うん。単にメロディって感じ。俺は何も思い入れはないです。
──じゃあ自分としてはそんなに大事な曲じゃないっていうこと?
大事な曲じゃないです。
──でもアルバムに入れたのはどうして?
埋め合わせじゃないすか。
──ははは(笑)。
別にメロディもそんな悪いわけじゃないし、とりあえず埋めとけみたいな感じじゃないですかね。
CD収録曲
- ねこラジ
- あるてぃめっとレイザー!
- ベイビーレイニーデイリー
- 自分らしく
- 怒鳴るゆめ
- 最悪な少女の将来
- スピード
- 男はロマンだぜ!たけだ君っ
- 神様それではひどいなり
- 僕のブルース
- ぽろりろりんなぼくもぎゃぎゃぎゃぎゃぎゃーん
- いくつになったら
- 口ずさめる様に
神聖かまってちゃん(しんせいかまってちゃん)
の子(Vo,G)、mono(Key)、ちばぎん(B)、みさこ(Dr)の千葉県在住メンバーからなるロックバンド。

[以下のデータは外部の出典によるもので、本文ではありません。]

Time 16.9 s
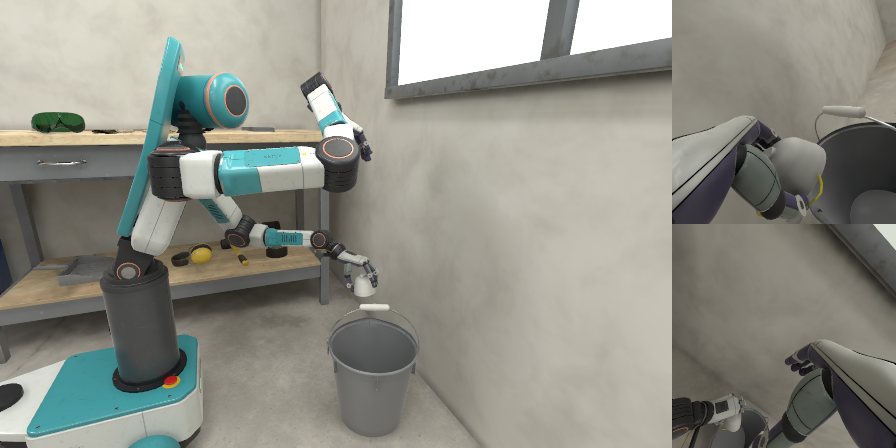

の子による2ちゃんねるバンド板での宣伝書き込み活動を経て、自宅でのトークや路上ゲリラライブなどの生中継、自作ビデオクリップの公開といったインターネットでの動画配信で注目を集める。2009年には1600組の応募バンドの中から選ばれ、一般公募枠で「SUMMER SONIC 09」に出演。2010年3月に初のCD作品となるミニアルバム「友だちを殺してまで。」を発表した後、ワーナーミュージック・ジャパンと契約し、2010年12月にメジャーレーベルのワーナーから「つまんね」、インディーズレーベルのPERFECT MUSICから「みんな死ね」という2枚のアルバムを同時リリース。子供の頃の暗い記憶やニートの抱える不安な感情などを美しいメロディに乗せた楽曲、予測のできない破滅的なライブパフォーマンスでファンを増やし続けている。